Document Issue 9 Fall/Winter

Page 260

July 28, 2016—Hong Kong

Article 5

No more weird buildings— China’s architectural revolution. Text by Aric Chen

Photographs by Adrian Gaut

Can the use of a single adjective transform an entire country’s built landscape? In China, where the utterances of a sole individual have been known to spark everything from revolutions and famines to the most spectacular economic rise in history, you might be forgiven for thinking yes. When President Xi Jinping, who’s been described as China’s most powerful leader since Deng Xiaoping and possibly Mao Tsetung, called for an end to qi-qi guai-guai (“weird”) buildings at an October 2014 symposium on the arts in Beijing, many took it as a smack across architecture’s face. Few countries have built as much, and attracted as many prominent architects, as China in recent years, and even fewer have taken their building sprees to such forward-looking heights. The end of an era seemed nigh. China’s architecture boom of the past decade has transformed the country into a hothouse for experimentation. It has pushed the limits of built form to exhilarating extremes and allowed meaningful ideas to flourish, while also creating shape-shifting icons that have made mega events like the 2008 Beijing Olympics and the 2010 Shanghai World Expo seem like mere excuses for producing more.

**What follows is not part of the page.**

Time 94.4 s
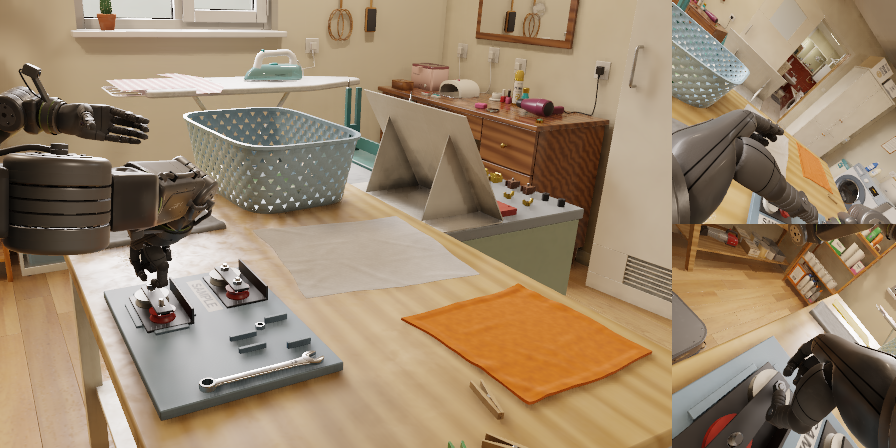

For every CCTV tower, Guangzhou Opera House, and Bird’s Nest stadium attached to a first-name-basis architect— Rem [Koolhaas], Zaha [Hadid], and Jacques [Herzog] and Pierre [de Meuron], respectively—there has been a Harbin Opera House by Ma Yansong (MAD Architects), an OCT Design Museum by Zhu Pei, and a Yaluntzangpu Boat Terminal in Tibet, by Zhang Ke. That is to say, the phenomenon has been comprehensive, reaching into the biggest cities and the remotest corners, giving both established and emerging designers—from China, as well as abroad—a proving ground perhaps unlike any other in the world. That being said, it has also produced some real dogs, to say nothing of too many projects that for social and urbanistic reasons should never have left the drawing board in the first place. Like all great epics, the “weird building” boom has revealed both the best and worst in us: heroic ambition, heady idealism, and untamed creativity, but also hubris, vanity, and shortsighted opportunism.